The other parameters that usually occur are:

- Central meridian; the central meridian which is normally depicted as a vertical straight line and forms the axis of symmetry, and the natural x-axis of the planar system. The longitude (degrees, minutes, seconds) of the central meridian is given, usually relative to the international zero meridian of Greenwich.
- Standard parallels; are indicated for normal projections, and are parallel circles mapped to scale. A projection can have one or two standard parallels. The latitudes of these are given.
- Scale reduction factor; a number, less than or equal to 1, applied to the coordinates to redistribute the scale error in the projection. For example, in UTM, the scale reduction factor 0.9996 is used.
- The latitude of the tangent point; centre point for azimuthal projections. The latitude is specified.

A number of parameters are used to more or less arbitrarily redefine the origin of the projection system:

- False northing: x-addition (or negative values, for reductions)
- False easting: y-addition (or negative values, for reductions)

The following are not normally used in Sweden:

- Latitude of origin; here it is stated that the origin of the plane system should be located at a certain latitude.
- Longitude of origin; here it is stated that the origin of the planar system is to be located at a certain longitude. Is normally the same as the longitude of the central meridian.

## Example of a map projection construction

The following example shows, in steps, how you can project a point that has geodetic coordinates and map it on a plane, such as a map. You can follow the example in the reverse order, if you have a point with plane coordinates and you want to convert it to geodetic coordinates. The example shows a Transverse Mercator projection which is the most common projection in Sweden, but the cylinder can be exchanged into an another geometry, such as a cone.

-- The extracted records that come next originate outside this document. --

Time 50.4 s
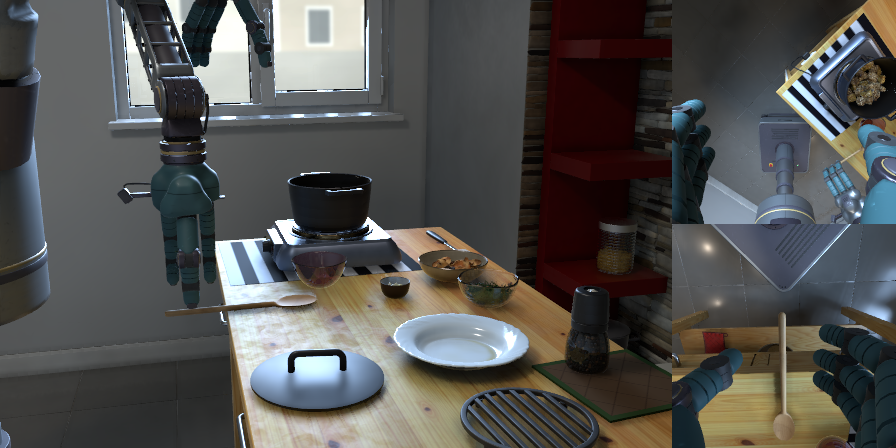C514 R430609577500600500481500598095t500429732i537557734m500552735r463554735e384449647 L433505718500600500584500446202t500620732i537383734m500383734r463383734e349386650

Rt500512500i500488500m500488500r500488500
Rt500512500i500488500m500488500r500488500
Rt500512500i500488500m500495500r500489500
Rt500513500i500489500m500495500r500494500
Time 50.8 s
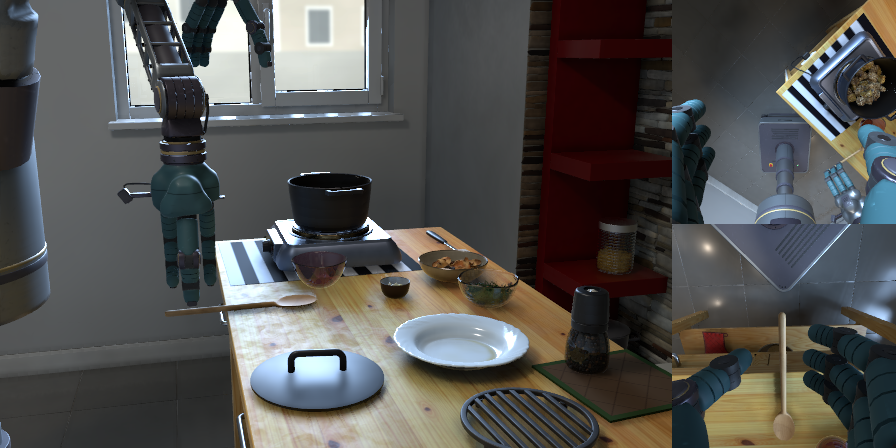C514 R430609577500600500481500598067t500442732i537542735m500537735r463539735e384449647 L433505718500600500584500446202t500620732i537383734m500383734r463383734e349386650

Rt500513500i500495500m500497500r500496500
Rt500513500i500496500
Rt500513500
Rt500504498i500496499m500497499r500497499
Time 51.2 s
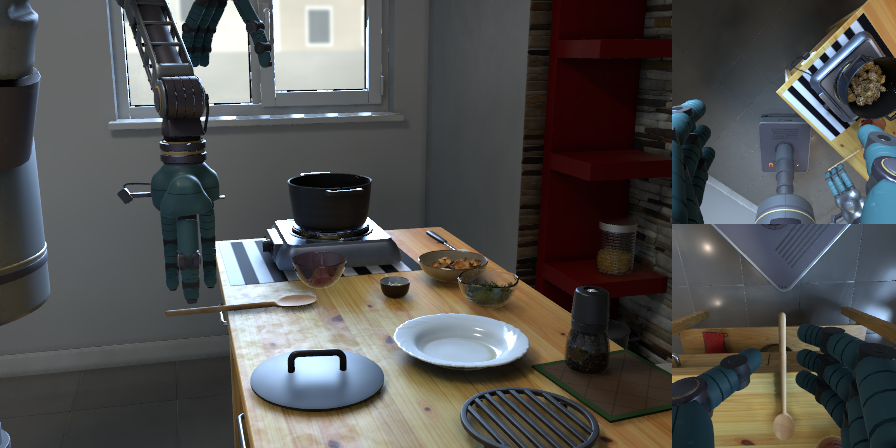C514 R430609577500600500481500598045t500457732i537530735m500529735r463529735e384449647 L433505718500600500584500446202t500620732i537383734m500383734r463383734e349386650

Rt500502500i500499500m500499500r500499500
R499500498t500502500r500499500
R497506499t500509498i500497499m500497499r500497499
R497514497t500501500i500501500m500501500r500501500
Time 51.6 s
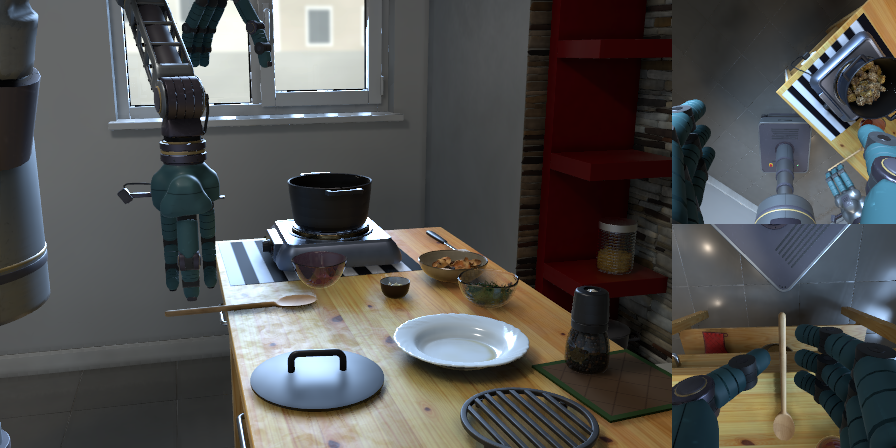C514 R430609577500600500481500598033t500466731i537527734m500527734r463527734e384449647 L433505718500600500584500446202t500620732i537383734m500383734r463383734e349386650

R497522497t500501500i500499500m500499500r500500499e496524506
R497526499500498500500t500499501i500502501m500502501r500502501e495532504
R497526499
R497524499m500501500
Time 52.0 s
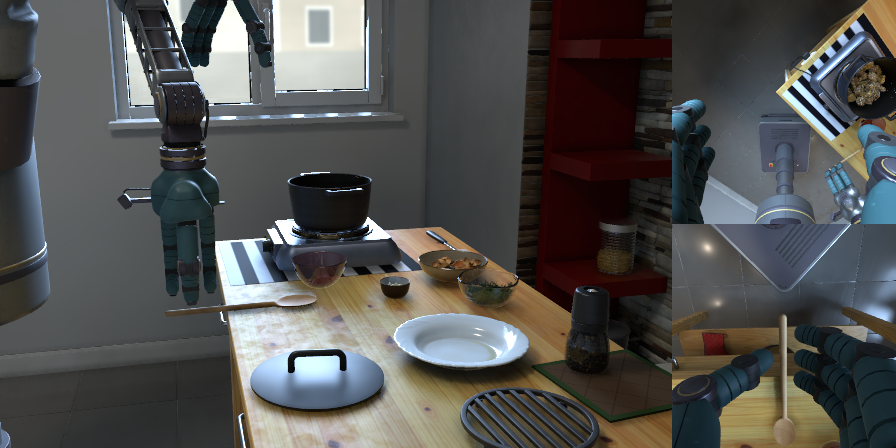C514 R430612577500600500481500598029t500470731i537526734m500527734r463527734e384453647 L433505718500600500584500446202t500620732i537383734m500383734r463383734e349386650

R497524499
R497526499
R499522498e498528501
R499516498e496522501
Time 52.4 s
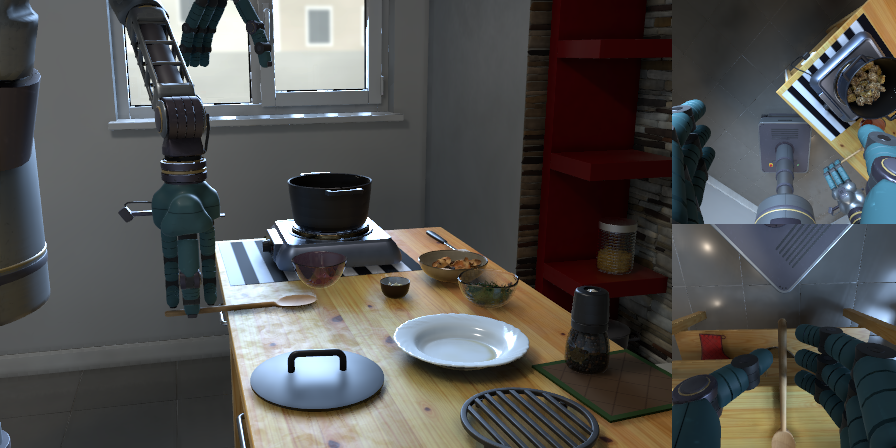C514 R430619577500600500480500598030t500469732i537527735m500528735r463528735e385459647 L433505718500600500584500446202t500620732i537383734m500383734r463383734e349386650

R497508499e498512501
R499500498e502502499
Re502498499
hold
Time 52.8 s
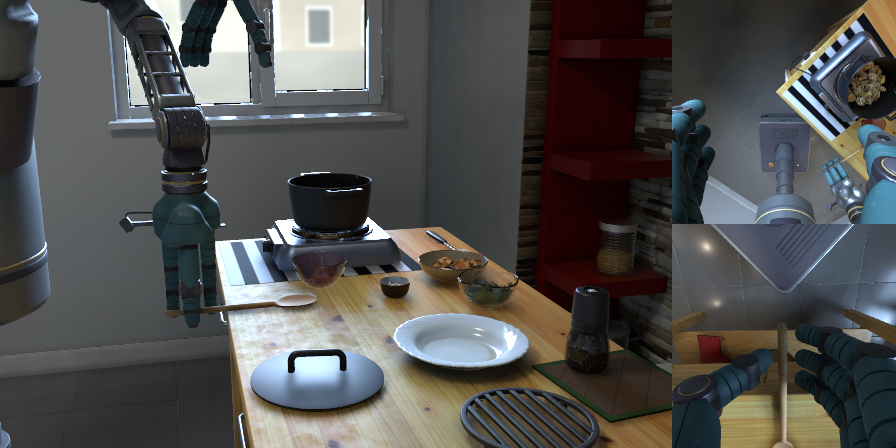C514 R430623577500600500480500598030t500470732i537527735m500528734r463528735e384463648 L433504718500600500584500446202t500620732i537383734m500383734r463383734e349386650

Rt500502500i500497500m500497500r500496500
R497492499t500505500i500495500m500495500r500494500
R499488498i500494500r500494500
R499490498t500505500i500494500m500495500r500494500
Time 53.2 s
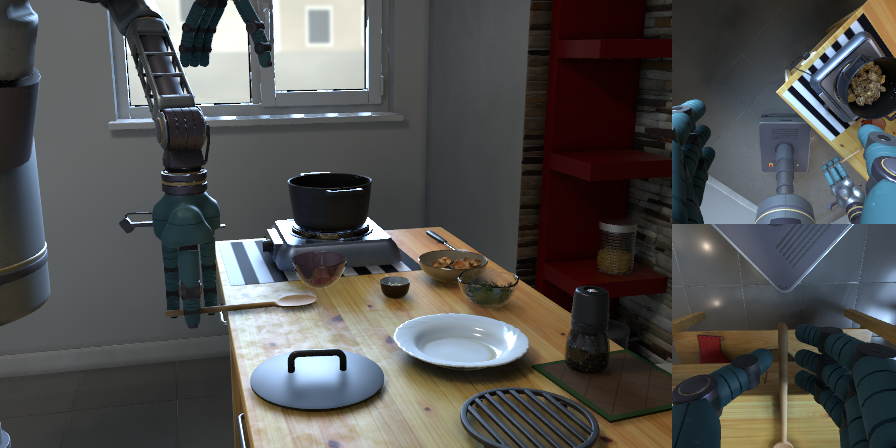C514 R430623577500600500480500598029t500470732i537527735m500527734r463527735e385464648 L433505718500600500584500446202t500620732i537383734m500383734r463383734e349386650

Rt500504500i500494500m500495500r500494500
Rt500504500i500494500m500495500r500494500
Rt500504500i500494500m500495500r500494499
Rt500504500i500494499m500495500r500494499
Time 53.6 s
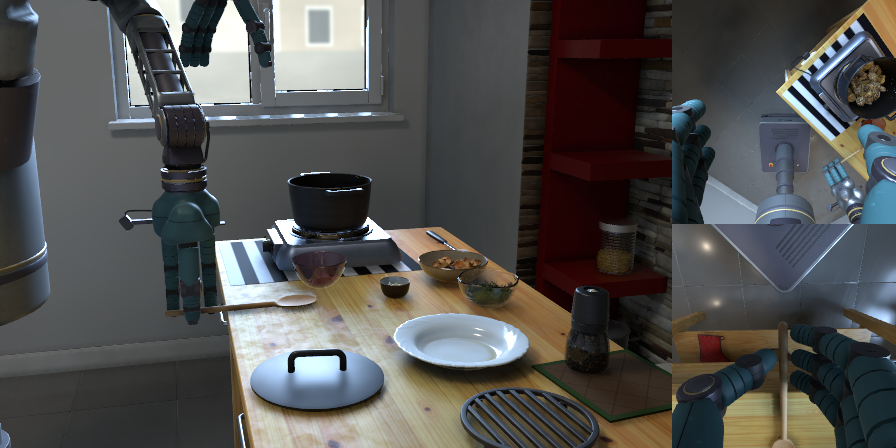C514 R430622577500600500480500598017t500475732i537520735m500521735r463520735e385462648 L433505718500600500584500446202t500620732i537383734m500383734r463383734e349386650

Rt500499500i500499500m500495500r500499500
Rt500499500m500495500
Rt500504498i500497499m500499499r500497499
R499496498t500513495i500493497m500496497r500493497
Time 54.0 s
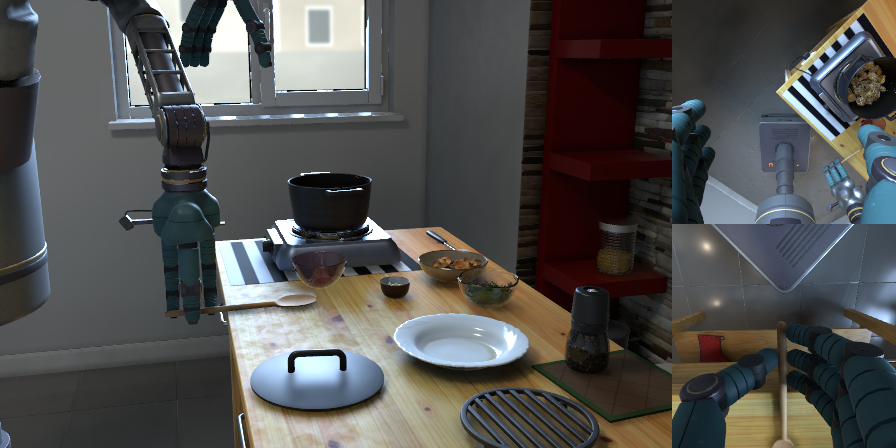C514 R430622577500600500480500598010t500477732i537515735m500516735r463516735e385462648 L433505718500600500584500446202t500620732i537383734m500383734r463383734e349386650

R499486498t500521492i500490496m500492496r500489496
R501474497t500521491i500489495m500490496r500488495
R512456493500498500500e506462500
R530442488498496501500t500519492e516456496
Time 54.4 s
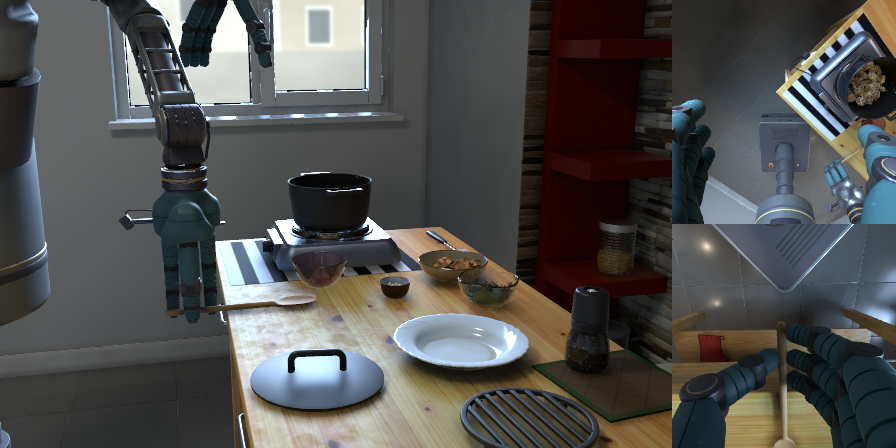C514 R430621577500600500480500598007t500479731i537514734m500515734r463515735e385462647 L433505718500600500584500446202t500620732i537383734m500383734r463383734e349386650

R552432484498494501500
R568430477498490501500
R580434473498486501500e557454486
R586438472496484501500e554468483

1. You have a point (depicted as a red point in the figure) with the geodetic coordinates (latitude=j, longitude=l).

2. Now you place a cylinder tangent to the chosen central meridian (depicted in orange in the figure). By mapping the red point on the onto the cylinder you will get the new green point.

3. In this step you unfold the cylinder to form a plane surface.

4. You are done. Your original point is now expressed in a plane coordinate system, as a green point in the figure.